A razão é a seguinte: há um evidente descompasso entre as urnas
e o mercado. Boa parte do poder
econômico, em especial os mercados financeiros domésticos e internacionais, prefere a continuidade e abomina mudanças. Esses
setores vêm tentando de todas as
maneiras intimidar os eleitores
brasileiros. Depois das eleições
vão querer voltar ao "business as
usual", valendo-se do seu poder
de pressão e de lobby para tentar
enquadrar o novo governo e revogar, no fundamental, o resultado
das urnas.
Será um desastre para o Brasil
se o mercado conseguir se sobrepor às urnas. Afinal, como negar
o fracasso do modelo econômico a
que se pretende dar sobrevida? A
crise cambial de 2002 foi, com frequência, atribuída às eleições, à
falta de clareza das propostas dos
candidatos, em alguns momentos
ao "risco Ciro", em outros, ao
"risco Lula".
Não há dúvida de que as eleições contribuíram para a turbulência financeira dos últimos meses. Mas não se deve perder de vista o mais fundamental: a crise de
2002 é a última de uma sucessão
de crises de balanço de pagamentos que marcaram os dois mandatos de FHC.
O balanço do seu reinado beira
o inacreditável. A economia brasileira experimentou crises cambiais em nada menos que seis dos
últimos oito anos: em 1995, depois
da crise no México; em 1997, depois da crise no leste da Ásia; em
1998, depois da moratória da
Rússia; em 1999, com o colapso da
banda cambial do Plano Real; em
2001, depois da crise na Argentina
e do ataque de 11 de setembro; e
agora em 2002, depois da onda de
escândalos corporativos nos EUA
e do aumento generalizado da
aversão ao risco nos mercados financeiros e de capital. Cada um
desses períodos de asfixia cambial
produziu os mesmos efeitos básicos sobre a economia brasileira:
prejudicou as finanças públicas,
abortou o crescimento da produção e gerou desemprego.
FHC diz, e continuará dizendo,
que o seu governo foi uma vítima
inocente de choques externos ou
da perversa e assimétrica "globalização". A esta altura, poucos
darão ouvidos a essa ladainha.
Nenhum dos episódios de instabilidade internacional acima mencionados teve o caráter de crise
global. E mais: muito poucos países apresentaram a extraordinária suscetibilidade a choques externos que tanto caracterizou o
desempenho da economia brasileira desde 1995.
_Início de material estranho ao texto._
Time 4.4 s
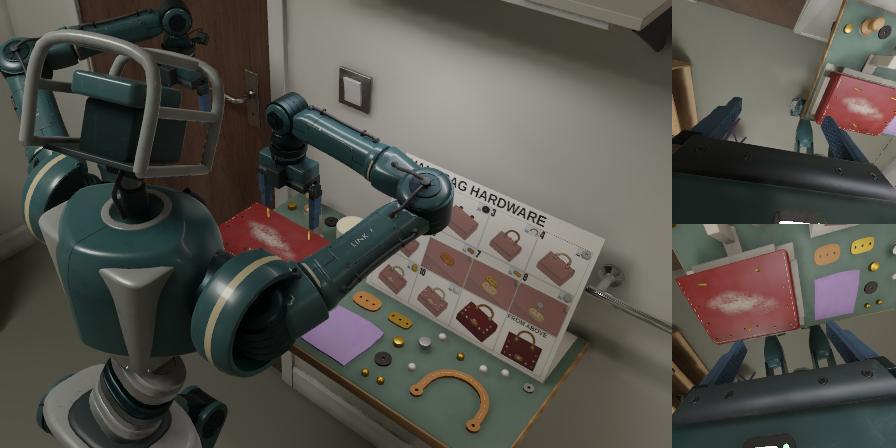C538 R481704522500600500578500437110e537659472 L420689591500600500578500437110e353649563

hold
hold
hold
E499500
Agora que vai perder o emprego
de presidente da República, FHC
bem que poderia aproveitar os
seus talentos de retórico e de sociólogo para escrever um livro sobre essa temática. Um bom título
talvez fosse: "Implicações sociais e
políticas das crises de balanço de
pagamentos - Um guia de sobrevivência".
Paulo Nogueira Batista Jr., 47, economista, pesquisador visitante do Instituto
de Estudos Avançados da USP e professor da FGV-SP, escreve às quintas-feiras
nesta coluna. É autor do livro "A Economia como Ela É..." (Boitempo Editorial, 3ª edição, 2002).